カッコよく快速タイピングできるようになりたいという幻想
最近知り合ったばかりのオッサンが、「tak さん、パソコンのキーボード打つの、速いですか?」 と聞いてきた。
「まあ、速いですよ。私より速い人はいくらでもいますけどね」
「ブラインドタッチ、できますか?」
「できますよ」
「どうやって練習したんですか?」
「特別に練習なんてしたことないですよ。どうせ仕事なんだから、ひたすら実戦です」
確かに私はタイピングの練習なんて、まともにしたことがない。20代の頃に英文タイプを使い始めた時、ひたすらホームポジションに指を置くことを心がけたが、それだって、仕事で使いながらの話である。当時はタイプを打つとリボンと紙を消費したから、単なる練習だけなんて、もったいなくてできなかった。
「仕事で使いまくれば、そのうち慣れますよ」
「いやぁ、私は仕事でキーボードを打つのが遅いんで、困ってるんですよ」
「だったら、ますます仕事に集中すればいいじゃないですか。仕事以外に余計な練習するなんて、時間の無駄ですよ」
「いやあ、きちんとした練習しないと、速くなれないんじゃないかという気がするんですよね」
「きちんとした練習って?」
「例えば、ホームポジションとか」
この人、ホームポジションに指を置くのは、練習の過程でないとできないものだと思っている。普段の仕事でホームポジションを心がければいいとは、決して考えないようなのだ。
「仕事をしながらホームポジションに慣れればいいじゃないですか?」
「いや、ホームポジションに気を取られると、ますます遅くなっちゃって……。
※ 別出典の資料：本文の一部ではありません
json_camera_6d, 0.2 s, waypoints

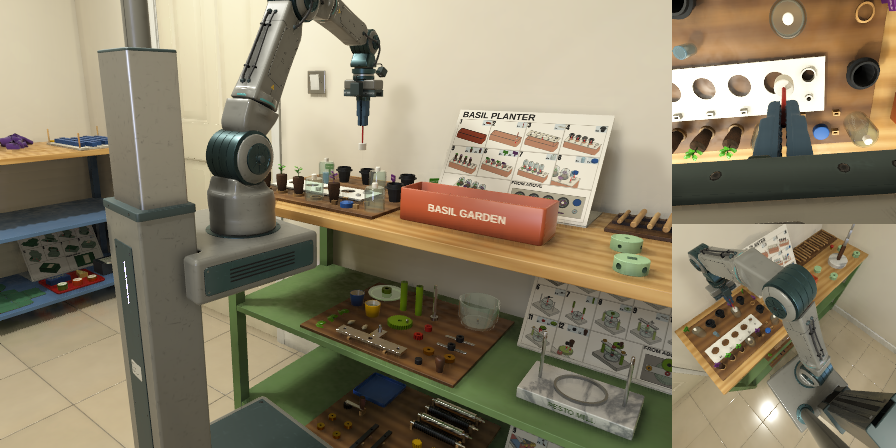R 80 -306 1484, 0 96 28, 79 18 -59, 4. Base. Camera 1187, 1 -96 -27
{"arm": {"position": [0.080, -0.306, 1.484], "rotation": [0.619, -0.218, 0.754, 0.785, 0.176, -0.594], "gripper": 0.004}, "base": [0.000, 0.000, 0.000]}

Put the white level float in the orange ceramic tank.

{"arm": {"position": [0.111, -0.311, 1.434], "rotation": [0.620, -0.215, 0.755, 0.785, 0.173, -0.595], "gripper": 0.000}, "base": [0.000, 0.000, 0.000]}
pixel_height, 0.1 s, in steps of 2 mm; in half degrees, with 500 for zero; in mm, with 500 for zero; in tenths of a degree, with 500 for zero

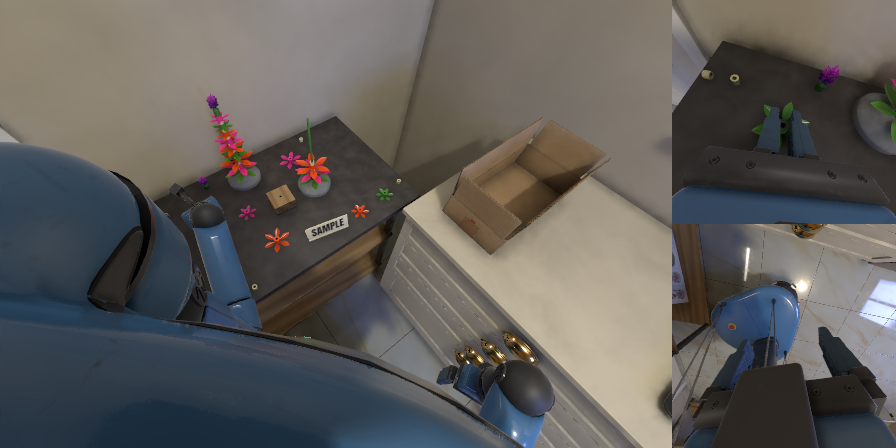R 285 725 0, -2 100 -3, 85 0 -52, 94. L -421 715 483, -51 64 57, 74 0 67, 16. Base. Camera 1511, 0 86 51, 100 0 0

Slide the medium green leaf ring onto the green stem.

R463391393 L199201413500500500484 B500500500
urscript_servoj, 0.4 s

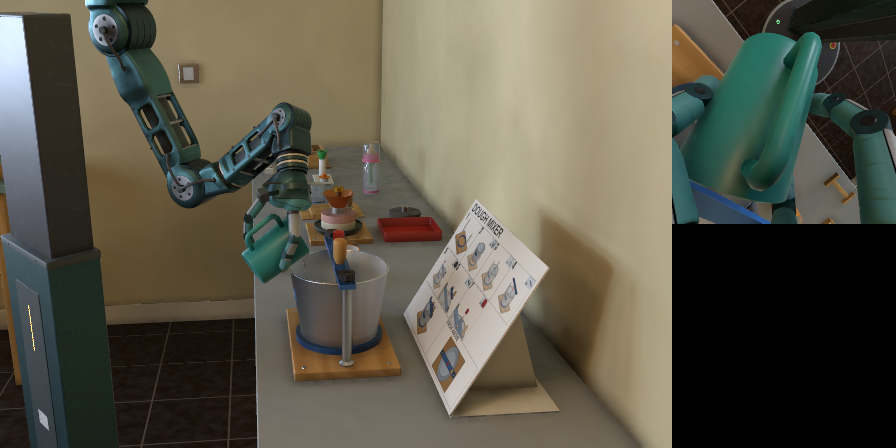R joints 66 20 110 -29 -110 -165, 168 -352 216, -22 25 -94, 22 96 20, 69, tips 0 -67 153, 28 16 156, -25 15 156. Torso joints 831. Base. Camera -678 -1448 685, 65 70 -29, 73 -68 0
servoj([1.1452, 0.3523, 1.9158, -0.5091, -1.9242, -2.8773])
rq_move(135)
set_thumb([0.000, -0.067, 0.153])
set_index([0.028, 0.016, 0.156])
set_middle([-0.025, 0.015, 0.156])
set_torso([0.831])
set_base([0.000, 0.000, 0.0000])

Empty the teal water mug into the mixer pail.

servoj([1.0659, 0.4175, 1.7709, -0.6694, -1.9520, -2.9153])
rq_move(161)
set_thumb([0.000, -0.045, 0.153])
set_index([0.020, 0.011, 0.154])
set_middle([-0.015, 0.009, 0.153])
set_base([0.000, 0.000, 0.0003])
やっぱりパソコン・スクールとかに通った方がいいかなあ」
思うにこの人、快速タイピングをしなければいけないほどの仕事はしていないのだ。多分必要に迫られていない。人差し指タイピング以上のスキルは、とくに求められていないのである。
その上で、「10本指全部使って、ブラインドタッチができたら、カッコいいだろうなあ」と思っている。それだけのことだ。これって、何かに似ている。そう、仕事の上では別に英語をペラペラしゃべる必要なんてないのに、「俺も外人と英語で会話できたら、カッコいいだろうなあ」 と、漠然と思っているのと同じだ。
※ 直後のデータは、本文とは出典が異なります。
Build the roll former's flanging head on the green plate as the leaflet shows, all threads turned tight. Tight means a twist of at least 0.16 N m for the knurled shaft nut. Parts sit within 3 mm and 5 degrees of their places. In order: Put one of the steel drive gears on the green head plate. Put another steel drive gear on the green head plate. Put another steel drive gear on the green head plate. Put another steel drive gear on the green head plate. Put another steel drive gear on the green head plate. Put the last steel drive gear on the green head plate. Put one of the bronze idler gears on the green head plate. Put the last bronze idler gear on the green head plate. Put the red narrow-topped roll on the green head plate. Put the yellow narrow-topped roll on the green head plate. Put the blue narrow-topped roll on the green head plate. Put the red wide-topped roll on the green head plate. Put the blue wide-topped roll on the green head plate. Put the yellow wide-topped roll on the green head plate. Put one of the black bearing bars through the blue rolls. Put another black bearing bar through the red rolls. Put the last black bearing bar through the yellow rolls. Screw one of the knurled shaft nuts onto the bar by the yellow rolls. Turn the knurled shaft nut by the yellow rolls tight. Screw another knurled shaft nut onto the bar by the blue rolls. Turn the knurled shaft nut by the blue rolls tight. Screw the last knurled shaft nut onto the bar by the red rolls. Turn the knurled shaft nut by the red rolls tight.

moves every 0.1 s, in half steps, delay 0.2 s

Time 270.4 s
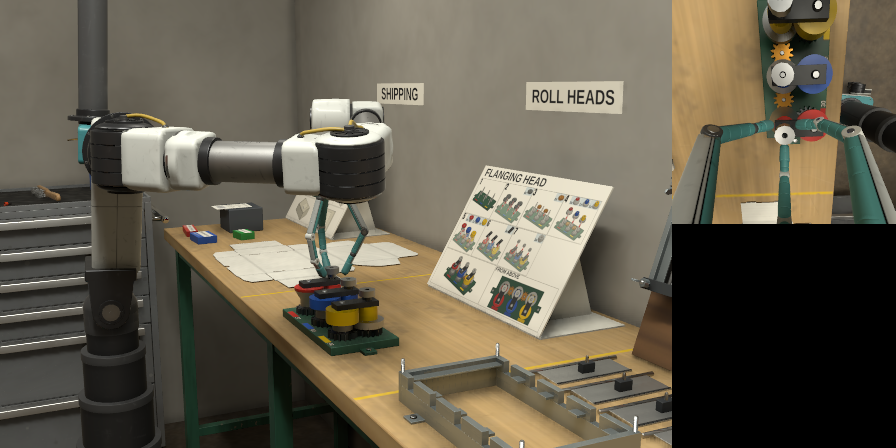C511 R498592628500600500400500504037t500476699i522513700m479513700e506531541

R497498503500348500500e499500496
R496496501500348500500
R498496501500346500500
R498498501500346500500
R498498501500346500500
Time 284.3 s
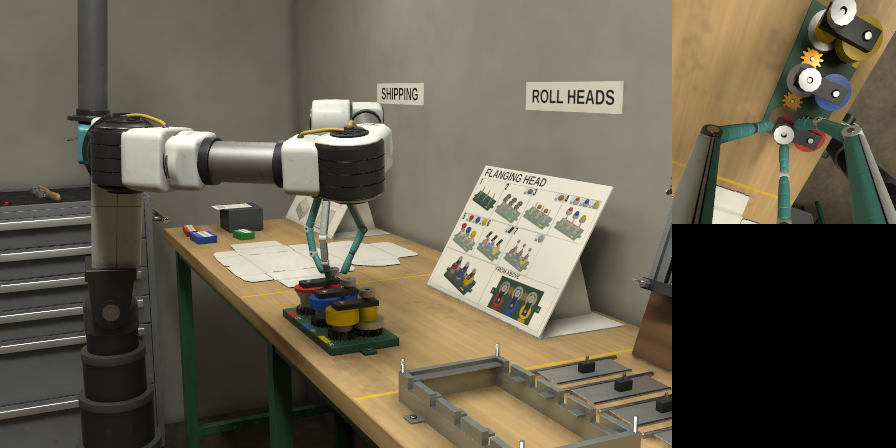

それで、特別な教材を買ったり、高い授業料を払って英会話スクールに通ったりする。そうすれば 「楽して自動的に英会話が上達する」と思いこんでいる。ところがそうした人たちの多くは、途中で挫折する。それは、とくに必要に迫られているわけではないからだ。単に「楽してカッコよくなれる」という幻想を抱いただけなのである。
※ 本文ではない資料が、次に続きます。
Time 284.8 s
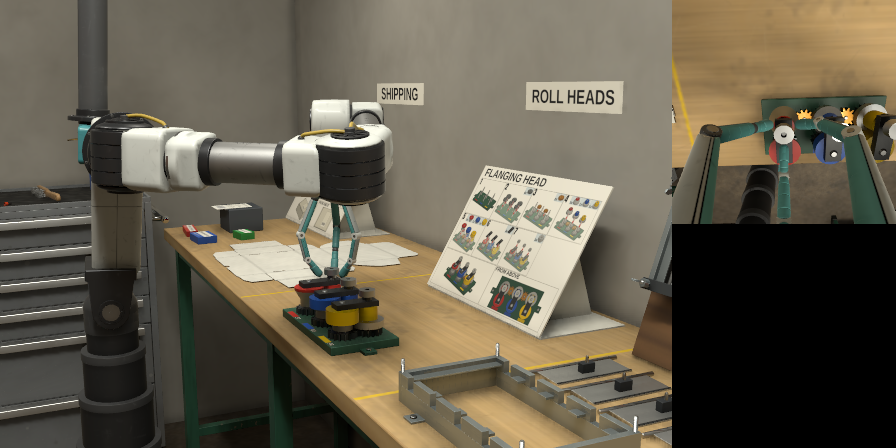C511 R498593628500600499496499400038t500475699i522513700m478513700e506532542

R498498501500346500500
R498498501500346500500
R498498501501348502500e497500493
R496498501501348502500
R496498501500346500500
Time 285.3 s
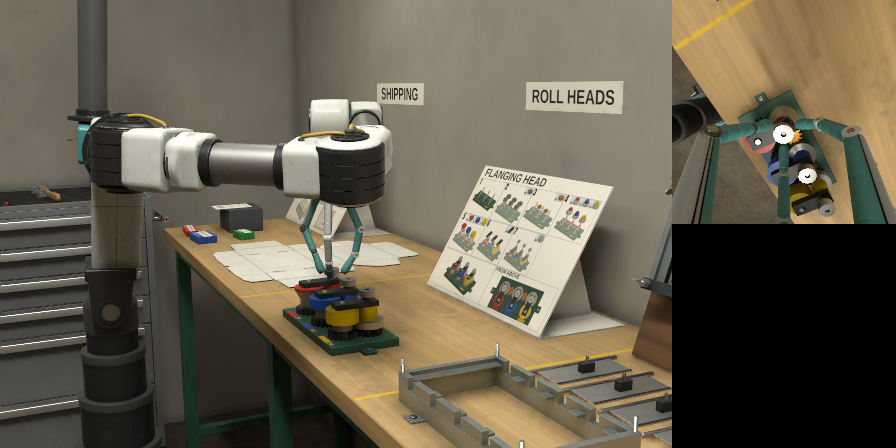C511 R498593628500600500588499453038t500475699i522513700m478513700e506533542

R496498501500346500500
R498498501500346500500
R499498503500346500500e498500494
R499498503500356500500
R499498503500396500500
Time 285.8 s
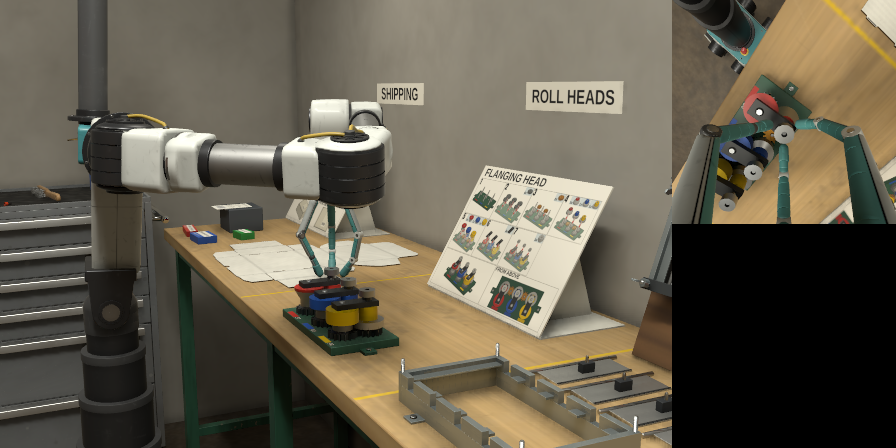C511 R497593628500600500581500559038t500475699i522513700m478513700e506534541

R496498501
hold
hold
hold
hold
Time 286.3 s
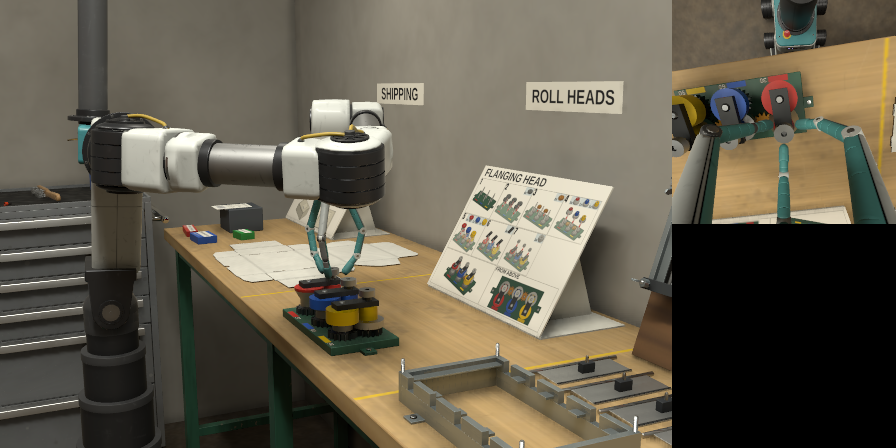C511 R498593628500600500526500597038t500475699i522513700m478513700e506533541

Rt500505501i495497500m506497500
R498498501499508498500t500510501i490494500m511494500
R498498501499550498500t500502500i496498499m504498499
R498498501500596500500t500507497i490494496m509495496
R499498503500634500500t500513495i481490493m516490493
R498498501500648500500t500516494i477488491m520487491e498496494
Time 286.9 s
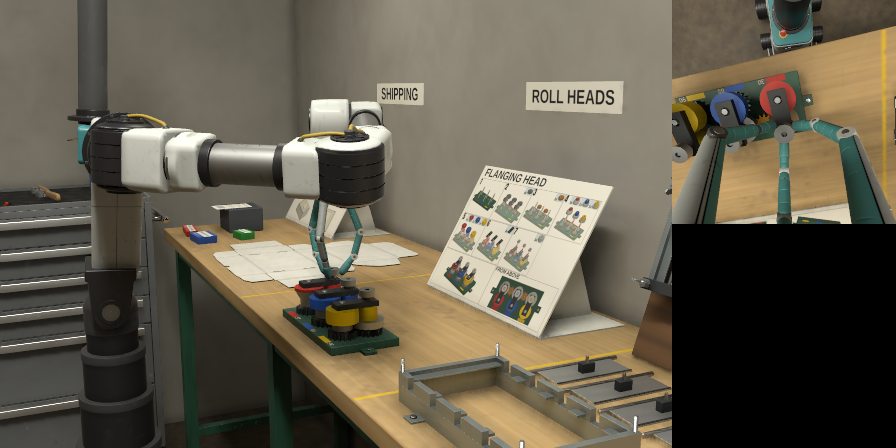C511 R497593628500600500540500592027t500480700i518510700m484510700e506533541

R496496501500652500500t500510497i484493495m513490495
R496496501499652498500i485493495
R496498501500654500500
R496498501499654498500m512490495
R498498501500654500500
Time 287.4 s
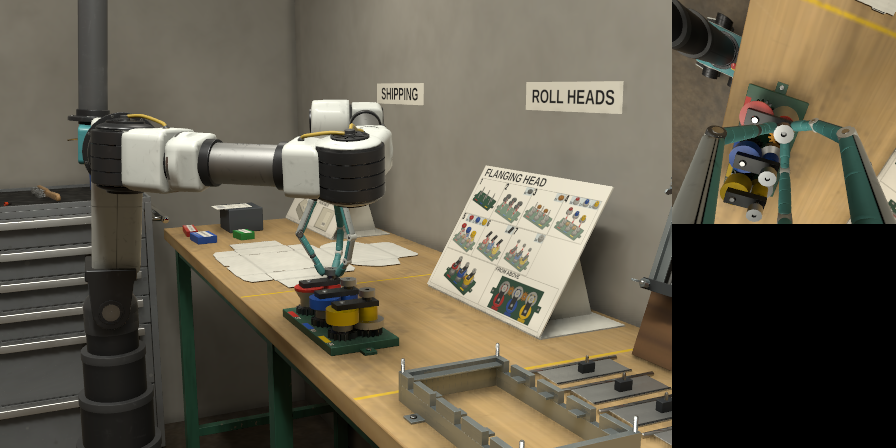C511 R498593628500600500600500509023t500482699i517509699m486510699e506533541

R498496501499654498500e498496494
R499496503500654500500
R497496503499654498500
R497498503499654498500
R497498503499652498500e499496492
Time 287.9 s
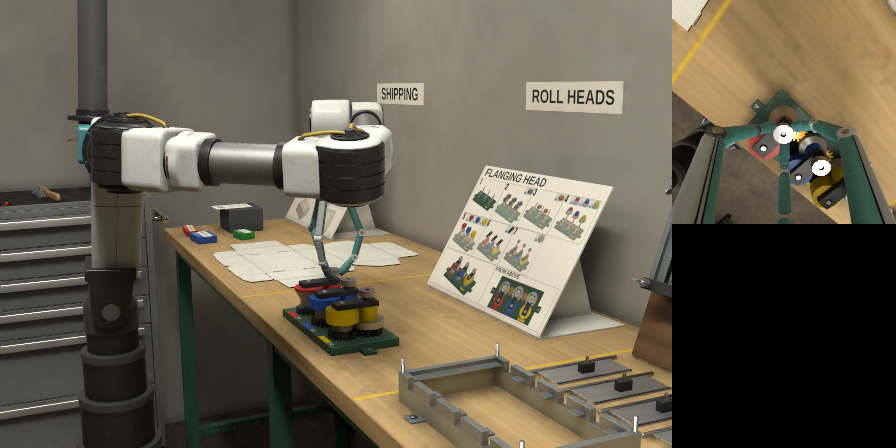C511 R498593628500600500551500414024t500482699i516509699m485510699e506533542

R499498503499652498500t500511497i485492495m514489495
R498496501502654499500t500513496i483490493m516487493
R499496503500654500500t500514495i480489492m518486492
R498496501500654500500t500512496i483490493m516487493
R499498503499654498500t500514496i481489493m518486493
今回登場した知人も、パソコン・スクールに通ったぐらいでは、快速タイピングができるようにはならないだろうなあ。周囲を見ても、パソコン・スクールに通った経験のある人のほとんどは、今でも人差し指タイピングで、基本操作にも四苦八苦しているが、パソコン操作の上手な人でパソコン・スクールに通ったという人は、見たことも聞いたこともない。